The Buddhist religion is remarkable in many points, but decidedly the most curious circumstance connected with it, is the vast numbers of believers which own its influence. That the religion is ancient, perhaps more ancient than any other form of eastern worship, except Brahmanism, can scarcely be doubted; but that it extended so far over the earth as some would have us believe, is scarcely credible. Reuben Burrow, a long time ago, called Stonehenge a Buddhist temple; and since then thenotion has been revived by Higgins in his Celtic Druids, as well as in another work.[129]
Mr. Pococke, too, the author of India in Greece, would persuade us that the early Greeks were Buddhists, and that Pythagoras, correctly written (according to him) Buddha-gooroos (Buddha’s spiritual teacher), was a Buddhist missionary!
However, let the religion be ancient or modern, in principle it is one of the best that man ever made for man. Mr. Malcom, from whom as a missionary one would of course expect rabid intolerance, bears testimony to this:—“There is scarcely a principle, or precept, in the Bedagat, which is not found in the Bible. Did the people but act up to its principles of peace and love, oppression and injury would be known no more within their borders. Its deeds of merit are in all cases either really beneficial to mankind, or harmless. It has no mythology of obscene and ferocious deities; no sanguinary or impure observances; no self-inflicted tortures; no tyrannizing priesthood; no confounding of right and wrong, by making certain iniquities laudable in worship.
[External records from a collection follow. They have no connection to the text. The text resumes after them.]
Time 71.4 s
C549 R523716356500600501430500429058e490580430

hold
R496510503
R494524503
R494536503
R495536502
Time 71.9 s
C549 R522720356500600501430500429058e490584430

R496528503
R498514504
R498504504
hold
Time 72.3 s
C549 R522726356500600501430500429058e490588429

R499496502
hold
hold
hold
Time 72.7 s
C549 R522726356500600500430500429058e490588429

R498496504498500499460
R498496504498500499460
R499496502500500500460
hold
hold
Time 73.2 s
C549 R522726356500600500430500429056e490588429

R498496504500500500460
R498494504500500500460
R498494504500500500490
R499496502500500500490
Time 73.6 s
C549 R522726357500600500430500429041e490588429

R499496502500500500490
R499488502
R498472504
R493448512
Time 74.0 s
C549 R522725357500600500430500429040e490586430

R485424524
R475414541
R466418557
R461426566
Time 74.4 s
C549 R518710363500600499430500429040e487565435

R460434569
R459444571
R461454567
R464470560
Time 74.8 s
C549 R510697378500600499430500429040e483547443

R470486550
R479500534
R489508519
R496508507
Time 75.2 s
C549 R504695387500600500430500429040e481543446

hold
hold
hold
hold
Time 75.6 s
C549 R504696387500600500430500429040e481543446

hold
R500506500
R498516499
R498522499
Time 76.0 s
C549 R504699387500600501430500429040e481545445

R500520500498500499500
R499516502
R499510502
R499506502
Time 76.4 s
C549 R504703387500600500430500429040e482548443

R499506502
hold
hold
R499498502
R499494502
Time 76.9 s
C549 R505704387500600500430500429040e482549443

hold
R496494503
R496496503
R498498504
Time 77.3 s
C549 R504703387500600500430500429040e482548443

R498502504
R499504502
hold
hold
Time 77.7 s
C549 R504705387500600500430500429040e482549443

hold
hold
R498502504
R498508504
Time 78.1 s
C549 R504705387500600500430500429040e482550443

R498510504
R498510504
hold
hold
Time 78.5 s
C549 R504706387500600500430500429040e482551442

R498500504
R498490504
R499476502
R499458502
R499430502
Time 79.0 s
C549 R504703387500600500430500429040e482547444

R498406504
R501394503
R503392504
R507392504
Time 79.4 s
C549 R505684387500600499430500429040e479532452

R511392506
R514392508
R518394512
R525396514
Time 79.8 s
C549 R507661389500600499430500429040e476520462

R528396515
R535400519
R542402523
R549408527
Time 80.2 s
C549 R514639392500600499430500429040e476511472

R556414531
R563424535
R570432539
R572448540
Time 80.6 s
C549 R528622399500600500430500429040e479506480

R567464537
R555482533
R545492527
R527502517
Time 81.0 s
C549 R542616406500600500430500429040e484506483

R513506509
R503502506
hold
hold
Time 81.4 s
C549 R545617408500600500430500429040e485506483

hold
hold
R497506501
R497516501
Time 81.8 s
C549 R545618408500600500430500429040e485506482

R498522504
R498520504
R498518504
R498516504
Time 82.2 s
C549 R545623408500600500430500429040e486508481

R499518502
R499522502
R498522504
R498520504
In its moral code, its descriptions of the purity and peace of the first ages, of the shortening of man’s life because of its sins, &c., it seems to have followed genuine traditions. In almost every respect it seems to be the best religion which man has ever invented.”[130]
It is true there is another side to the picture; but why should we turn the face to the wall, and expose the tattered back? Let us leave it as it is, but let us recollect that the ill side is there, and make the recollection atone for many faults in the character of the worshippers of Buddha.